Well tax week came and went — I survived it. April 15 is definitely a dreaded time each year. I have the joy of filing returns in two countries. Historically it’s not a great day either as both President Lincoln was killed and the Titanic sank on what’s become tax day. Also it’s the anniversary of the Oklahoma City bombing today (April 19), which was simply horrifying. I remember where I was when it happened — I was at work in the Longworth House Office Building in Washington D.C. where I interned for a Congressman when I was on a break in between jobs. We turned on the TV when we heard. It was awful and shocking. After that, legislation was passed to increase protection around federal buildings to deter future terrorist attacks. Today, 20 years later, it’s sobering to remember the 168 victims, including the 19 young children who were in the building’s day care facility. Who can forget. It’s a sad day to remember.

In much brigther news, this weekend is the Los Angeles Festival of Books. I’ve always wanted to go, but I’ve never gone! I simply must G-O some year soon. I checked the schedule and here’s just a smattering of authors they have at various book discussions going on: Hector Tobar, A. Scott Berg, Meg Wolitzer, Maggie Shipstead, Mona Simpson, Per Petterson, Peter Heller, Viet Thanh Nguyen, T.C. Boyle, Bich Minh Nguyen, Lisa See, Jenny Offill, Laird Hunt, Dennis Lehane, Jonathan Lethem, Kimberly McCreight, Jill Alexander Essbaum, Joyce Carol Oates, Malcolm Gladwell and Atticus Lish. Ugh I can’t believe I’m missing it once again. I need to plan in advance next time and get a flight to SoCal to visit my folks and attend the festival. There’s such literary star power there. Have you ever been?

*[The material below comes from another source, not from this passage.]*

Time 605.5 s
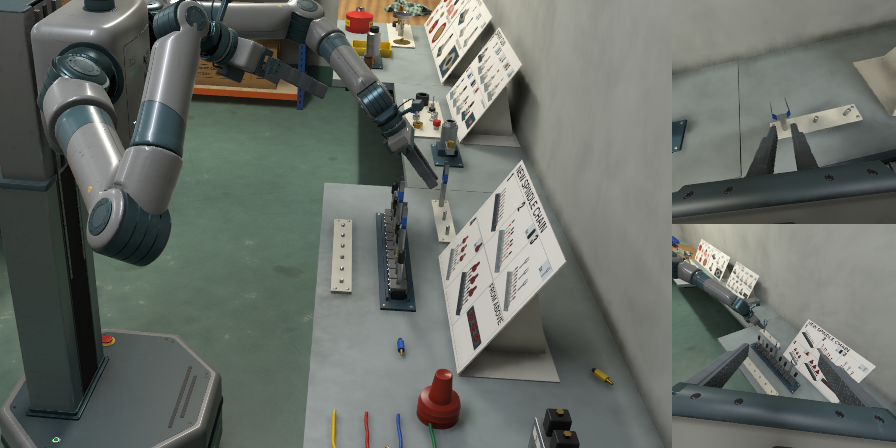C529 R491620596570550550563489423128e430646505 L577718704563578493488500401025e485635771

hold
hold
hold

In other book news, the shortlist for both the Baileys Prize for Women’s Fiction and the PEN/Robert W. Bingham Prize for Debut Fiction were announced this past week. The Baileys shortlist includes the two heavyweights: Anne Tyler for “A Spool of Blue Thread” and Sarah Waters for “The Paying Guests.” Could it be Sarah’s year? The rest of the shortlist authors include — Ali Smith, Rachel Cusk, Laline Paull, and Kamila Shamsie — who aren’t too shabby either. I have Shamsie’s novel “A God in Every Stone” on hold at the library. The PEN shortlist includes Cynthia Bond’s “Ruby” and Phil Klay’s “Redeployment” along with three others. Have you read any of these? Stay tuned for the winners in May and June.

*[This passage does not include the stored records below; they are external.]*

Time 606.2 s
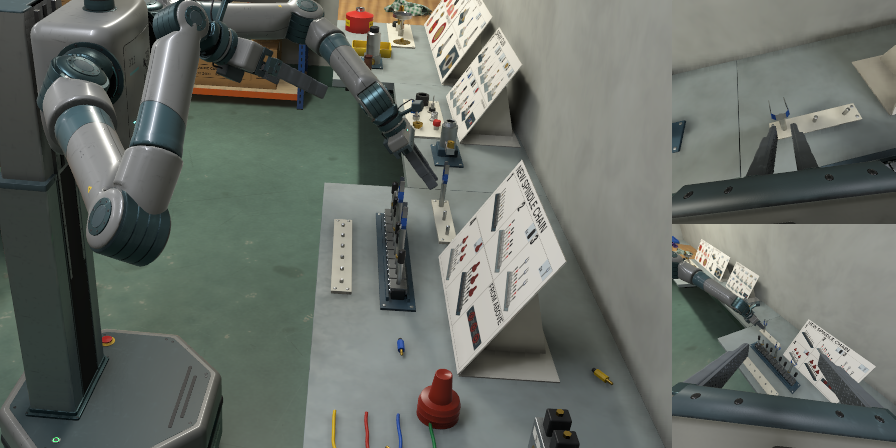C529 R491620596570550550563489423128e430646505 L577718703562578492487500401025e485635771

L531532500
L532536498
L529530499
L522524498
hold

Meanwhile in reading this week, I picked up Jane Smiley’s novel “Some Luck” and 20 pages later I put it down. It felt staid to me though I’m sure I need to give it more time. I struggled with its style, though I wanted to read the trilogy its apart of. It’s sort of a bummer like Janet Maslin of the New York Times saying of Ann Packer’s new novel: “So the long, aimless slog through “The Children’s Crusade” begins with not that fascinating a family. And it ends with not that revelatory a resolution.” A slog?! Oh no, I so wanted to read Packer’s book too!

But instead of Smiley, I picked up a rock autobiography by Mick Fleetwood that I received for Christmas and consumed it. My brother gets me a good one almost every year. Over the years I’ve read books by or about: Bob Dylan, the Beatles, Janis Joplin, the Doors, Bruce Springsteen, Eric Clapton, Graham Nash, and Neil Young among others. I’m still saving Keith Richards’ autobiography and Patti Smith’s “Just Kids” for a super storm weekend in the future.

Anyways, Mick Fleetwood’s book with Anthony Bozza “Play On,” which came out last fall, did the trick. This week, I relived the years of Fleetwood Mac and the mega-selling albums the band put out especially with its self-titled album in 1975 and with “Rumors” in 1977, which sold more than 40 million copies worldwide —one of the best-selling of all time. This was before the days of CDs or iTunes. Back when people still bought albums. You might recall? On vinyl too. Both albums include such an array of hits which have become ingrained in the brain from all the radio airplay they received decades ago.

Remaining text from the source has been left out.